First, let’s unpack some definitions here:
- simple system#
have no internal boundaries of any kind and are not acted on by external or inertial forces
- restraint#
is a condition on a system that prevents a change to that system from happening. Boundaries that are rigid, adiabatic, etc. are examples of restraints, but restraints can also be barriers to phase changes or chemical changes (e.g. due to the presence of a chemical activation energy) that are not related to a physical barrier in a system. Hence, restraints is a broader term
- stable phase#
a region within a simple system that has a uniform set of properties, although these properties may differ from other phases in the simple system
- equilibrium#
within a system, when there is no driving force to change intensive variables in the system, and the system’s properties do not change as a function of time
- equilibrium state#
what a system that is at equilibrium is called
This postulate defines the concept of equilibrium states in a system as the states of interest that we will consider throughout our studies, just as we did in statistical mechanics. The postulate defines equilibrium states as stable phases, meaning that their properties are not time-dependent once equilibrium is reached (if no event perturbs the system). An internal restraint refers to a barrier (that need not be physical) to particular processes within the system - for example, an activation energy might exist that prevents the chemical transformation of system components.

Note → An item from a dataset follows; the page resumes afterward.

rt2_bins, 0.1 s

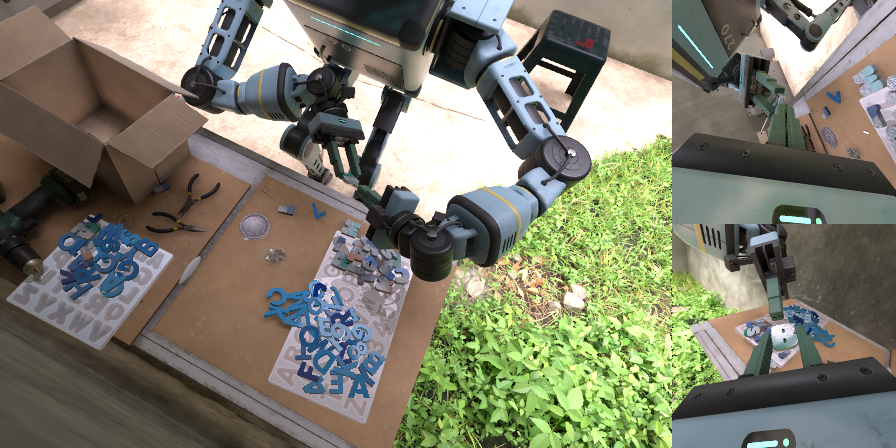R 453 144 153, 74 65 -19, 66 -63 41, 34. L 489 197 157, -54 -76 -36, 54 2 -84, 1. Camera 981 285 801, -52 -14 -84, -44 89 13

The statement that the system is completely characterized by two independently variable properties means that one of these properties can be varied while the other is held constant to completely determine the behavior and state of a system. For example, if you were to know the amount of material (i.e., the amount initially charged in the system) in a simple, closed system containing a pure liquid in equilibrium with its vapor, the properties of the system could be completely determined if the volume of the system and its temperature were known as these two properties are independently variable.
However, for this system the pressure and temperature are not independently variable (we’ll learn why explicitly later, but this is a consequence of the phase equilibrium between the vapor and liquid), so specifying these two variables would be insufficient to determine the properties of the system.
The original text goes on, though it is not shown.